Domain-level annotation of binding-sites for ligands within ChEMBL

One big problem of simple sequence searching with tools like blast with ChEMBL is the problem of the introduction of contextually incorrect target relationships due to matching of irrelevant domains. For example, imagine a protein, X, that contains two domains of types A and B, and a second protein, Y, which contains also two domain types, B and C. If the ligand is known to bind to domain type A, there is no ligand-binding relationship between X and Y; however, if the ligand binds at domain type B in X, then there is a relevant relationship between X and Y. This may sound like an rare example, but it is surprisingly common (and extremely annoying), since the majority of eukaryotic proteins are multi-domain, and the presence of certain domains, such as an EGF-like domain (Pfam:pf00009) can greatly complicate the analysis of sequence searches. What is really needed is a reliable mapping (or more generally a probabilistic score) of the ligand-binding domains within a particular protein.

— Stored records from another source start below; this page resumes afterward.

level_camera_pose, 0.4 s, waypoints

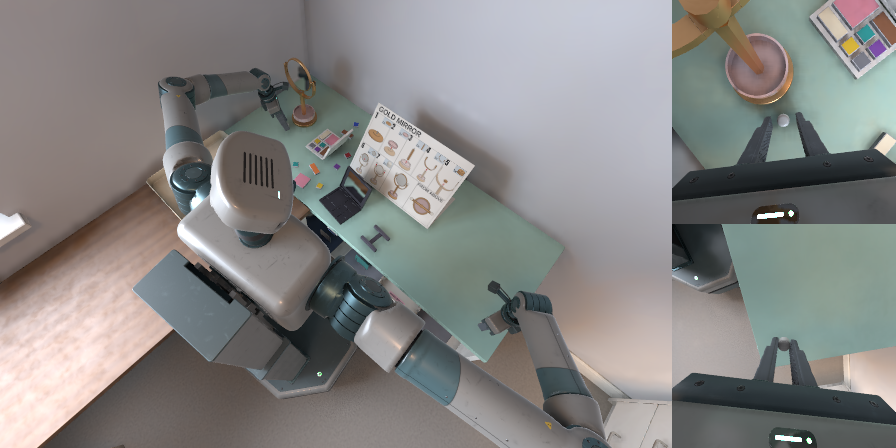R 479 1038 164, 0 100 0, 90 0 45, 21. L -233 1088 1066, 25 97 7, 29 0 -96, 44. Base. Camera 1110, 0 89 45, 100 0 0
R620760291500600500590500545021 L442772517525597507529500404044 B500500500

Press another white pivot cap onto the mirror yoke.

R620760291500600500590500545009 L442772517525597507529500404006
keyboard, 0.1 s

Enough of all these Xs and Ys! Here is a real example, for three interesting proteins, Axl, Lck and SOCS3. As you can see, protein kinase domain inhibitors are only 'transferable' between Axl and Lck, while SH2 binders are only 'transferable' between Lck and SOCS3.

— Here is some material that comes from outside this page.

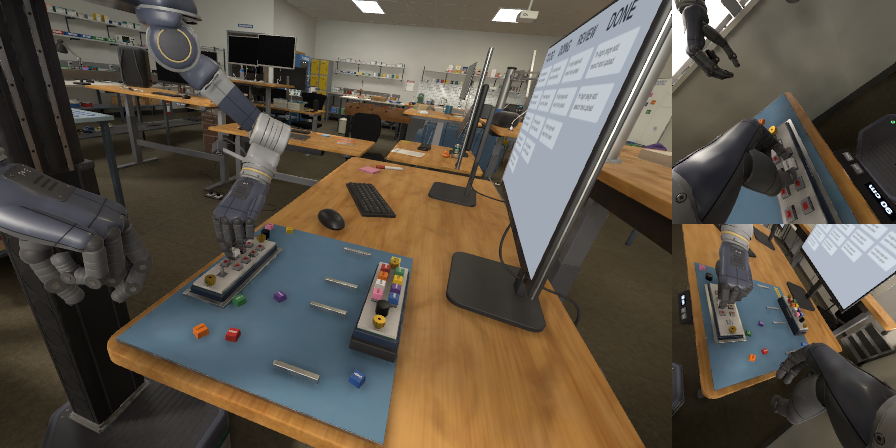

Here is a graph (as a pie chart) of the Pfam domains for the ligand binding regions of all the protein targets in the current (Chembl_08) target dictionary. The annotation, was performed by a simple classifier heuristic, and we are validating the accuracy of this approach at the moment, but it appears to be largely correct. Once we're happy with the results, we'll add the ligand-binding-domain data to the target dictionary.